Bioelectronics offers hope for spinal cord injuries
Bioelectrical scaffolds are implants designed to aid tissue restoration. They hold great potential for the reparation of damaged nervous systems, in part because the chemical and electrical stimuli they provide could facilitate cell regeneration and drive neuronal activity, aiding recovery. This could transform the lives of people who have suffered brain and spinal cord injury, and found their quality of life severely curtailed. “A challenge however is that implants to the brain or spinal cord risk inflicting additional neural injury, leading to inflammation and compromised functionality,” says Neurofibres project coordinator Jorge Collazos-Castro, principal investigator of the Neural Repair and Biomaterials Laboratory at the National Hospital for Paraplegics, Spain. “Besides, the structure of the human nervous system, and the pathology of neurological injuries, are extremely complex.
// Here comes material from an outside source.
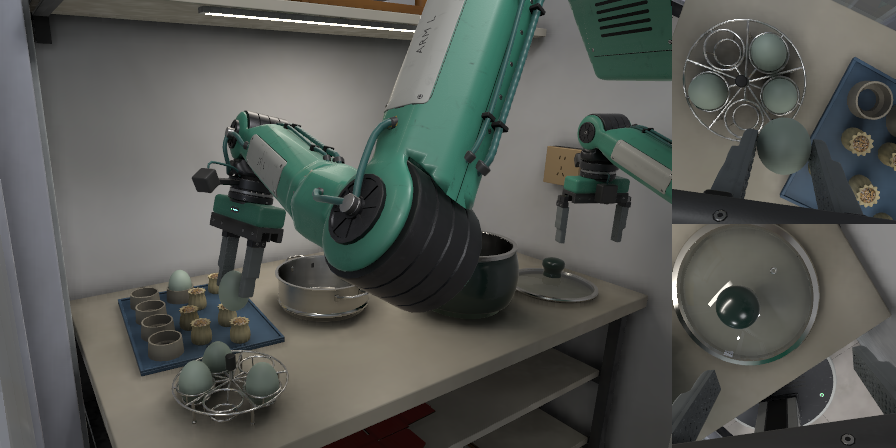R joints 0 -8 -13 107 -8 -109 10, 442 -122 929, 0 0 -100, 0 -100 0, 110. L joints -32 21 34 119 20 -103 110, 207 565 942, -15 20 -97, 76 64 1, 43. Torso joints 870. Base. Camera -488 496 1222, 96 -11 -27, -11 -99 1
Such problems have frequently been thought of as insurmountable.”
Repairing spinal injuries
Collazos-Castro has dedicated his medical career to advancing the field of neural repair. “Since finishing my doctorate, it has been clear to me that drugs and cellular transplants alone are insufficient alone to restore neural functionality,” he explains. “I recognised the need to further intervene at the lesion site, with an implant that organises the tissue and facilitates neural cell growth. Electroconducting microfibres for example might be able to guide neural cells, while providing chemical and electrical stimulation.” The Neurofibres project built on Collazos-Castro’s previous work in this field. In 2016, he demonstrated how implanted microfibres can guide cell migration with minimal additional injury. However, the regenerative response was limited, and electrical stimulation still not possible. This project worked to overcome these problems. “Our first objective was to ensure that the implant was safe,” notes Collazos-Castro. “We then sought to find ways of increasing neural regeneration through the lesion site.” An implantable, electroconducting scaffold made of protein-modified microfibres was developed. Another objective was to develop affibodies – small molecules with a high affinity towards a specific protein target – to increase functionality.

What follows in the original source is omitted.